I am working on creating a speech to text engine for Urdu (Pakistani national language). I am using DeepSpeech 0.9.1 and followed the instructions in the documentation.
I am running the following command when working with the language model: ./generate_scorer_package --alphabet /content/gdrive/MyDrive/dataset/Urdualphabet.txt --lm lm.binary --package kenlm.scorer --default_alpha 0.931289039105002 --default_beta 1.1834137581510284 --vocab vocab-500000.txt
The output I am getting is: 500000 unique words read from vocabulary file. Doesn't look like a character based (Bytes Are All You Need) model. --force_bytes_output_mode was not specified, using value infered from vocabulary contents: false Invalid label 0
Can someone please advise what I need to change? The vocabulary was generated successfully.
I tried with --force_bytes_output checked but the documentation says it is for a different purpose. Is there a flag for utf-8? I could not find anything referring to that in the documentation.

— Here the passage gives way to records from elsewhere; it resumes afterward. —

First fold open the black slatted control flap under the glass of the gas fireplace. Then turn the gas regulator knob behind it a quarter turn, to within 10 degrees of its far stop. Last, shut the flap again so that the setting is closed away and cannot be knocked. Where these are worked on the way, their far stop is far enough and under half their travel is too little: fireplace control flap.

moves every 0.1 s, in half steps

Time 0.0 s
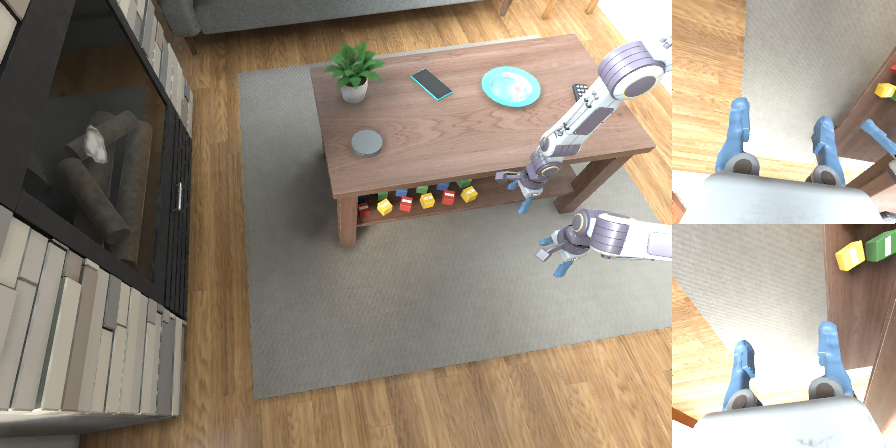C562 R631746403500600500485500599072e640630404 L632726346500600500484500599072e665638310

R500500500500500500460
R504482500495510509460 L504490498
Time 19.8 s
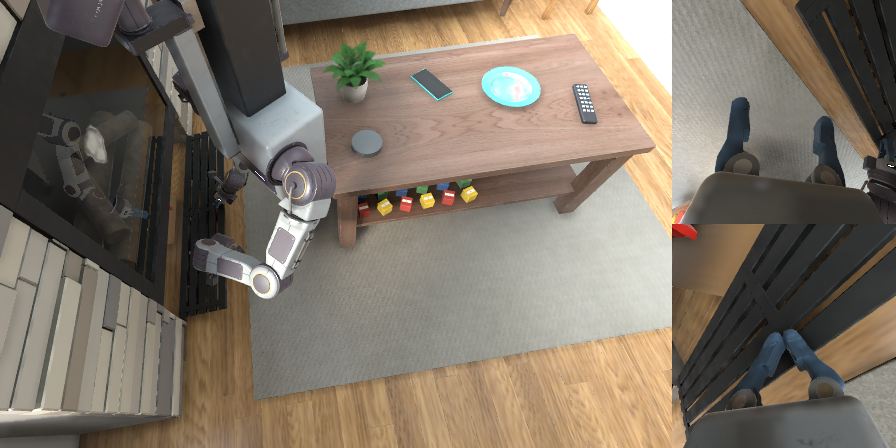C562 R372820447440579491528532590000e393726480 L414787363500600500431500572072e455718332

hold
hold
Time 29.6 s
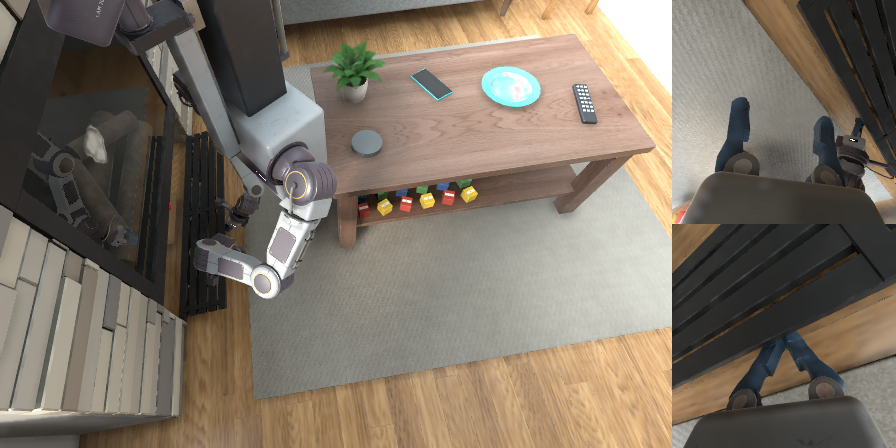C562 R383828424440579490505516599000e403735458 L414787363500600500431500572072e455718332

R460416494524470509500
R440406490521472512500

I checked the other person working on Urdu, she is working on Roman Urdu - a version of Urdu written with roman letters. I am working on the native Urdu font which is right to left and has a completely different data set. Could right-to-left be the reason?
I just pulled a sample Urdu data set from: http://pcai056.informatik.uni-leipzig.de/downloads/corpora/urd_newscrawl_2016_1M.tar.gz
Installed KenLM and it’s dependencies.
Then I used the command below to generate the vocabulary and lm binary file. !python3 generate_lm.py --input_txt ../../../Urdu_Corpus/urd_newscrawl_2016_1M/urd_newscrawl_2016_1M-sentences.txt \ --output_dir . \ --top_k 500000 --kenlm_bins ../../../kenlm/build/bin/ \ --arpa_order 4 --max_arpa_memory "85%" --arpa_prune "0" \ --binary_a_bits 255 --binary_q_bits 8 --binary_type trie
I have regenerated the alphabet as well but it doesn’t seem to matter. What else can I change?